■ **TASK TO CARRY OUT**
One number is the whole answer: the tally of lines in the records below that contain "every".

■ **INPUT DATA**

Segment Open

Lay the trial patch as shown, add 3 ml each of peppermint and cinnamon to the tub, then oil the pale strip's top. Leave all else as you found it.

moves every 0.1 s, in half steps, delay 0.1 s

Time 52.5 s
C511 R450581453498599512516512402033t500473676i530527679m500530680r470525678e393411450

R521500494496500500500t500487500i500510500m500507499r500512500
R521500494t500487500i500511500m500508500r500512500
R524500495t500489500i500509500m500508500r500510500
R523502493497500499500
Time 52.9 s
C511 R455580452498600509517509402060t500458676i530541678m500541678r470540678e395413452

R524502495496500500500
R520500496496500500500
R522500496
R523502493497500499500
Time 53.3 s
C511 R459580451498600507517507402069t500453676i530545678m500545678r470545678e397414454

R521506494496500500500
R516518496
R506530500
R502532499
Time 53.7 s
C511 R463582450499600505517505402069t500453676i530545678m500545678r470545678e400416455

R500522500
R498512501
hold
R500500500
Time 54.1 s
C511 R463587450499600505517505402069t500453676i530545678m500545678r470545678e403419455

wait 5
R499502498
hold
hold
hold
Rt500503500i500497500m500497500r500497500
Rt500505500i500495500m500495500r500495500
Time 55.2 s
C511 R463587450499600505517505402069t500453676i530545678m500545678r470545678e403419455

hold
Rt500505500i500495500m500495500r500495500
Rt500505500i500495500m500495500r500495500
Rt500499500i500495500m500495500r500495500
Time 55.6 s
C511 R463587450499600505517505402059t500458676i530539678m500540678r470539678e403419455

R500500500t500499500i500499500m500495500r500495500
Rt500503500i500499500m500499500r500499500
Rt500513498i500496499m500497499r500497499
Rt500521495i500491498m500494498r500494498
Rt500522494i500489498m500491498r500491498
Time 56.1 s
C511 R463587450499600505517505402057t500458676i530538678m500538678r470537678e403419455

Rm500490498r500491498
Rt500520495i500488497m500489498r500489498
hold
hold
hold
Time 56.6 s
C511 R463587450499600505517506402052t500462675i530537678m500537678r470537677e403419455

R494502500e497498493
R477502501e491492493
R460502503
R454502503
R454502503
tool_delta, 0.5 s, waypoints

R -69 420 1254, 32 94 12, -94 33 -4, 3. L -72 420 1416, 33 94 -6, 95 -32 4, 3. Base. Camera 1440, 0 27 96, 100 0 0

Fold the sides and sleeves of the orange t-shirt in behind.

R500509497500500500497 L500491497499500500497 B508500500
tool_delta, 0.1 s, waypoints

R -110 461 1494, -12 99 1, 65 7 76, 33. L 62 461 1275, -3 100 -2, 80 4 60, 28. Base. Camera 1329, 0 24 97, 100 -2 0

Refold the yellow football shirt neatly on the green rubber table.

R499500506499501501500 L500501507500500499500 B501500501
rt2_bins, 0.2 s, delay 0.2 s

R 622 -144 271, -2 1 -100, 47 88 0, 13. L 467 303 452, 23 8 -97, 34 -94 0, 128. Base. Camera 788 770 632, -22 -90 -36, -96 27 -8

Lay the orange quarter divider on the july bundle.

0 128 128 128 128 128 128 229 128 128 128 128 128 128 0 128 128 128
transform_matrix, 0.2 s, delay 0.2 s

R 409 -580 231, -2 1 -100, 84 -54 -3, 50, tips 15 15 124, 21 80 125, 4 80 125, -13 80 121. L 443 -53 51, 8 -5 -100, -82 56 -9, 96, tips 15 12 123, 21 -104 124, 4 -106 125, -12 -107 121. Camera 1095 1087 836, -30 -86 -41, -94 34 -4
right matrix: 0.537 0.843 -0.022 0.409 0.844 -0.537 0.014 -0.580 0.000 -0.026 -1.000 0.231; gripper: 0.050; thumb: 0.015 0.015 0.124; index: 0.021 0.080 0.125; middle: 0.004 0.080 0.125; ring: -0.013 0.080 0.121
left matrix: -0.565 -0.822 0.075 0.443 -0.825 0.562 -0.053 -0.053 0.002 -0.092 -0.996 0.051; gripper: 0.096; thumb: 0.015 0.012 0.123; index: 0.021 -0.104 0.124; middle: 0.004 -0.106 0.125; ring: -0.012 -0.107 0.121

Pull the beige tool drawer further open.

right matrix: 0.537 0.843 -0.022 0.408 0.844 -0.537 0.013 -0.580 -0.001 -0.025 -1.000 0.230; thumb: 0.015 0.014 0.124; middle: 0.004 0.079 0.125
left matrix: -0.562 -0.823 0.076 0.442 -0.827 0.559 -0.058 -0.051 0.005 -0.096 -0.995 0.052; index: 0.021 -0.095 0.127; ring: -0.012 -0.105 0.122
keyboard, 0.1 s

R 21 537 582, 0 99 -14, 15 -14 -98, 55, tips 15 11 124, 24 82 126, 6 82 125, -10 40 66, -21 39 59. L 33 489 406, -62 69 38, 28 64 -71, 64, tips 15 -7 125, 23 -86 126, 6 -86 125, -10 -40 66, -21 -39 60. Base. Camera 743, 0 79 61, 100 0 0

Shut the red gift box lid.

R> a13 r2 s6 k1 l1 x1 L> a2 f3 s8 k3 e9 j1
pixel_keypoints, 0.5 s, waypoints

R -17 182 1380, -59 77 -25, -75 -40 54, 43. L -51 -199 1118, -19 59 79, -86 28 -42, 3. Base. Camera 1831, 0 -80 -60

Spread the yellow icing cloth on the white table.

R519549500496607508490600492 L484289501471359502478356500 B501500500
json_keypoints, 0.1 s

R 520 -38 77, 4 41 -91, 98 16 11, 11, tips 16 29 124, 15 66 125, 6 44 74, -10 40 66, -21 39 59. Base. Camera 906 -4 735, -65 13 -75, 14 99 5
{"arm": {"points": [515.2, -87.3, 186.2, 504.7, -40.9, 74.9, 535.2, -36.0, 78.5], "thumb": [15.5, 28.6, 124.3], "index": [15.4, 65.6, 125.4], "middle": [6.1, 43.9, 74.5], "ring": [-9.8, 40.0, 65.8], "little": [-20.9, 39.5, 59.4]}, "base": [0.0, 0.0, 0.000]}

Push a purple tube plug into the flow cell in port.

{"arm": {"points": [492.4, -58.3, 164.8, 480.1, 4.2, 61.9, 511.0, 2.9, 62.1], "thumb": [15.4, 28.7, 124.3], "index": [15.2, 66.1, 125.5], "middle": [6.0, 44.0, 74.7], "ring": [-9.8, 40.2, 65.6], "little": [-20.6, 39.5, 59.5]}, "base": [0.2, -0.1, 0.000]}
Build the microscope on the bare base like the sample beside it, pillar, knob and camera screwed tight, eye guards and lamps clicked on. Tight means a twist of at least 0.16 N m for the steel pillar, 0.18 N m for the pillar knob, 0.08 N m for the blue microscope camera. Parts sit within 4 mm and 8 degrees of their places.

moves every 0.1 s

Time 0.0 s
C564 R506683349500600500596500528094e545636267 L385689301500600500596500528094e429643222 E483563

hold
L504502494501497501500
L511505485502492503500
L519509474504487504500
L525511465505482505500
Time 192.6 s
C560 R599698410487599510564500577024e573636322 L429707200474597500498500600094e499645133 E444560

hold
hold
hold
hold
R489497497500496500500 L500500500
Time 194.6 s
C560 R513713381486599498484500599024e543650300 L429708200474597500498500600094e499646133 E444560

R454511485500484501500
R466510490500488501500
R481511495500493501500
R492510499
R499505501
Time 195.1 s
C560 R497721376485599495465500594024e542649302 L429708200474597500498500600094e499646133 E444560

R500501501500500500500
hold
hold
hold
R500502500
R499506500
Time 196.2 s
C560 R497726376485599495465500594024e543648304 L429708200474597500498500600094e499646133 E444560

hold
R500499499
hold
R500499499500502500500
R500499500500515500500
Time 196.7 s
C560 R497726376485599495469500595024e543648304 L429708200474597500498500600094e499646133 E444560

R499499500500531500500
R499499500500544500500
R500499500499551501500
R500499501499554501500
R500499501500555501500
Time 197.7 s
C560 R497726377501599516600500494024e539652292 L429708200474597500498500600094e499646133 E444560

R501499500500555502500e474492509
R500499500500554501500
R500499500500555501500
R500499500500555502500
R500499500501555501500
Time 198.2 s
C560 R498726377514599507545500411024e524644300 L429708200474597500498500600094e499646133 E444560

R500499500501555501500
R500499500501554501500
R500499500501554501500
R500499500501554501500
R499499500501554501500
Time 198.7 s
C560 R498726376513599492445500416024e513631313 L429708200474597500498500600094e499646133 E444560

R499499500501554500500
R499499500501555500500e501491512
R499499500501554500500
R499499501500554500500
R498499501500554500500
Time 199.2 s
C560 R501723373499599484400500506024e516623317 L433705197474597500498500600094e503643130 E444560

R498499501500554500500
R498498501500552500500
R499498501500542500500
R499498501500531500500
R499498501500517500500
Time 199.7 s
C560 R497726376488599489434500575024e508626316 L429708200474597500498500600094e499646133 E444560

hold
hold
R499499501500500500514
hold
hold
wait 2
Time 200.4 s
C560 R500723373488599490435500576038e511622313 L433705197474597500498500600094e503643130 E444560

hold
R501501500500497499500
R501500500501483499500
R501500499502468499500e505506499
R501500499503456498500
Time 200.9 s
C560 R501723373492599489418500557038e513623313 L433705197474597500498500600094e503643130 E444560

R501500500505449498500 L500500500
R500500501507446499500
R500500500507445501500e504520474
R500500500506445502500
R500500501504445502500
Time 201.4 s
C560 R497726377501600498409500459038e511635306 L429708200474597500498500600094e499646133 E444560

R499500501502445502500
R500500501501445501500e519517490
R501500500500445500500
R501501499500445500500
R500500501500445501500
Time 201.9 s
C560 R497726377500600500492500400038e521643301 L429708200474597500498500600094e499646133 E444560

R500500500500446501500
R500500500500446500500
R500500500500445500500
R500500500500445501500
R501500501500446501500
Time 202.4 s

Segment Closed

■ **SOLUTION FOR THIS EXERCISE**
2